According to a review article published in the JAMA Heart Disease, just one exercise session can protect your heart significantly from problems. This is called ischemic preconditioning. It turns out that ischemia, which is a lack of blood supply to a part of the body, including the heart, can be beneficial in some cases. It is absolutely recommended to do regular physical activities, for example, with home gym equipment packages.
Follow the flow
“The idea is that if you have a blockage in your coronary arteries and exercise, the heart area beyond the blockage is the craving of blood supply,” says Dr. Meagan Wasfy, a Harvard-affiliated cardiologist at the Cardiovascular Performance Program at Harvard’s Massachusetts General Hospital. She explains that this creates a variety of metabolic and molecular pathways that assist the heart in adapting to the reduced blood flow.
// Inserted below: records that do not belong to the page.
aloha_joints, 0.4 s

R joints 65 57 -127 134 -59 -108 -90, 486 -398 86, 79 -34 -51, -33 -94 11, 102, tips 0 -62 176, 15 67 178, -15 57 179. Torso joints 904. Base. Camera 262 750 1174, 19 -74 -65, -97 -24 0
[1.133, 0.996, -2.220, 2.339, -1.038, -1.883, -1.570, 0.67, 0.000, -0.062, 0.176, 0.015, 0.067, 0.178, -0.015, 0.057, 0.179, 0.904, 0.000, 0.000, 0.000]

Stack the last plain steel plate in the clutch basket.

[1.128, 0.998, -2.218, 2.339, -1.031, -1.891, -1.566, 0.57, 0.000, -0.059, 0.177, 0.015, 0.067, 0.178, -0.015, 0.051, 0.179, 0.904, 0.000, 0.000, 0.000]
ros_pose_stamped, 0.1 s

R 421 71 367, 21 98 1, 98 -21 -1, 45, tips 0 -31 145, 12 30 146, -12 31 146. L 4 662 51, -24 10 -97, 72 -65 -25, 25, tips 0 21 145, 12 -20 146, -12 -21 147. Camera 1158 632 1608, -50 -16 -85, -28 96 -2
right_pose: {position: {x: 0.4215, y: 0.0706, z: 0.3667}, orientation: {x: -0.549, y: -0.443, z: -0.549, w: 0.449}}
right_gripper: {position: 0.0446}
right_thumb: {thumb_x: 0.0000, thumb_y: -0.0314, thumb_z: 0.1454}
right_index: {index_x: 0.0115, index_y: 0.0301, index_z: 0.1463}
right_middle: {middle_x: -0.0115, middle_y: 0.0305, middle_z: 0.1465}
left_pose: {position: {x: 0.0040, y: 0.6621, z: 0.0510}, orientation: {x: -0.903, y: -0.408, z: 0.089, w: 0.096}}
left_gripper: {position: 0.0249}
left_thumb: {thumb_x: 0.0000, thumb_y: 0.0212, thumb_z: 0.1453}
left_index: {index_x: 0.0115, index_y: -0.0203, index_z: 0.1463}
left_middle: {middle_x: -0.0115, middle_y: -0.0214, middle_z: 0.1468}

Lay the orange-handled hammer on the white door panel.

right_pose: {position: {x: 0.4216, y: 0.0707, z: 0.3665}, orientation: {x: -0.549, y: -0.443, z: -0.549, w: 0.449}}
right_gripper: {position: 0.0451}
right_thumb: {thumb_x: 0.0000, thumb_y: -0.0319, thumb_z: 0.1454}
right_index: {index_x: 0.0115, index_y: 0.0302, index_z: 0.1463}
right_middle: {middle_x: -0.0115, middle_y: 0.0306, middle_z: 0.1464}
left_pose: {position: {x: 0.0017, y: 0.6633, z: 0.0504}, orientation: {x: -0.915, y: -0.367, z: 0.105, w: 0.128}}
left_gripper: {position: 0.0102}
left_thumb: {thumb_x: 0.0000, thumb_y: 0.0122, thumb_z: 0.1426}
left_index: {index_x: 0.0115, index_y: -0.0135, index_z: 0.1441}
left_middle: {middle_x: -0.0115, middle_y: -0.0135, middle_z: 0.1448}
The concept of exercise preconditioning (or Ischemic) is very similar to what Dr. Wasfy and colleagues regularly hear from patients with heart disease. They may feel tired after a run or angina, so they take a break and walk for a while. Dr. Wasfy said that once they get back to running, it is remarkably easy. This phenomenon is also known as “warm-up angina” and was first discovered around 200 years ago. It is still not entirely clear what the exact biological mechanism behind ischemic preconditioning is. According to the review authors, one theory suggests that a blood factor is involved in opioid receptor activation. The benefits could go beyond making exercise more enjoyable. Studies in animals have shown that ischemic preconditioning may protect the heart from a later heart attack. It can reduce the possible damage for the person by up to 50 percent
As a final: A policy of insurance for your heart
Many people who are at high risk of developing heart disease struggle with uncertainty about whether their arteries are clogged with fatty plaque. This could lead to a heart attack.
Dr. Wasfy says that unless someone has symptoms, expensive and potentially invasive testing is not at all necessary. It is possible to look at exercise as an insurance policy, which may provide both short-term and long-term protection. The authors suggest that a single session of exercise can protect your cardiovascular system for up to two hours. Dr. Wasfy says, “In essence, you’re training the heart to be more resilient.”
She adds that this protection is likely to depend on a certain level of exercise intensity. It may not be possible to do the job by just wandering around all day (even if you are on your feet most of the time). You need moderate to vigorous exercise to make your heart work harder to activate the molecular metabolic pathways that precondition the heart.
Dr. Wasfy says that 30 minutes per day is the ideal time for health protection. It’s okay to break it up into three 10-minute sessions. Before you begin any exercise, consult your doctor.